Plaintiff Rogelio Montes says even if majority-Latinx communities back a candidate in their district, the election is decided by a slight majority of white voters county-wide. Elections in Yakima County are largely polarized along racial lines, according to the lawsuit.

“Basically, it guarantees that we can’t elect a candidate that offers us public policies to benefit our needs as a community,” Montes said in Spanish during an online press conference Monday.

Montes was also a plaintiff in a 2012 lawsuit against the city of Yakima over a similar voting system. Two years later, federal courts sided with plaintiffs and forced the city to rework its election system by redrawing district boundaries and getting rid of at-large elections. 

In the case against the city of Yakima, a federal court found that there was “no serious dispute that voting in Yakima is racially polarized” and “the non-Latino majority in Yakima routinely suffocates the voting preferences of the Latino community.”

Though about half of Yakima County residents are Latinx, only one Latinx candidate has been elected to the county commission, according to the lawsuit. At least three Latinx candidates have run for the Yakima County Board of Commissioners in the last five years. 

Evangelina Bengie Aguilar is also a plaintiff in the case and served on the Sunnyside City Council from 2001 to 2005. Aguilar says at-large elections put off Latinx candidates with limited resources.

“Can we call this a democracy if we know in advance that none of our preferred candidates will ultimately be elected?” Aguilar said Monday at a press conference. “Democracy means government of the people, by the people, for the people. All the people. Democracy is not working on the Yakima County Commission.”
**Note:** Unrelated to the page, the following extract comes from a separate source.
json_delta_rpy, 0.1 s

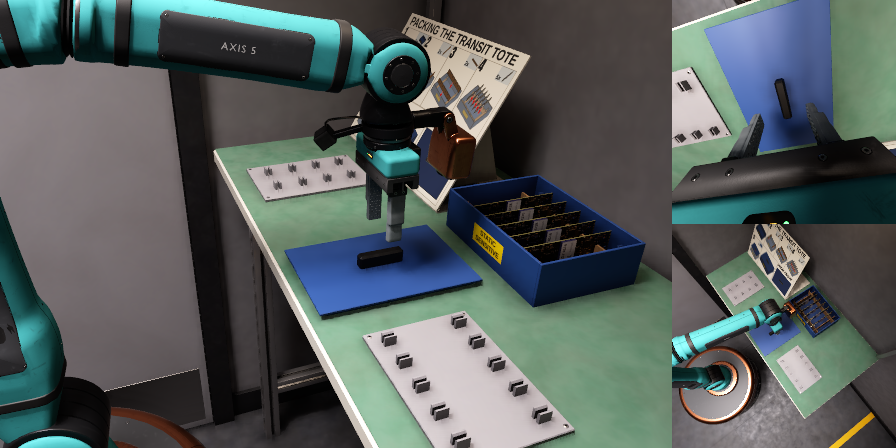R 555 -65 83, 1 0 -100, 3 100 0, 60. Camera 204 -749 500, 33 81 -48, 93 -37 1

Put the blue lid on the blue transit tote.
County Prosecutor Brusic said under the state Voting Rights Act, county officials have 180 days to investigate claims of violations. In that time, county officials have been working with the plaintiff’s counsel and have reached out to a demographer and the county’s Geographic Information Services (GIS) department for map data.

“We have to take, obviously, a very serious look at everything that we do,” Brusic said. “And when we are given notice that people disagree with how we handle things currently, we’re duty-bound to look at what is allowable under the law and what is the right thing to do on behalf of the voters of Yakima County.”

But Brusic said coronavirus pandemic has delayed the county’s investigation, preventing officials from engaging voters on the issue effectively. Brusic said the county asked plaintiffs in April for a 60-day extension, but they denied the request. 

“Unequivocally, we’ll continue to work in good faith. We’ll continue to work in the spirit of cooperation,” Brusic said. “We’re going to continue to obtain information and evidence which we then can use in either defending our position in the lawsuit or in implementing possibly a new way to reach out to the voters here.”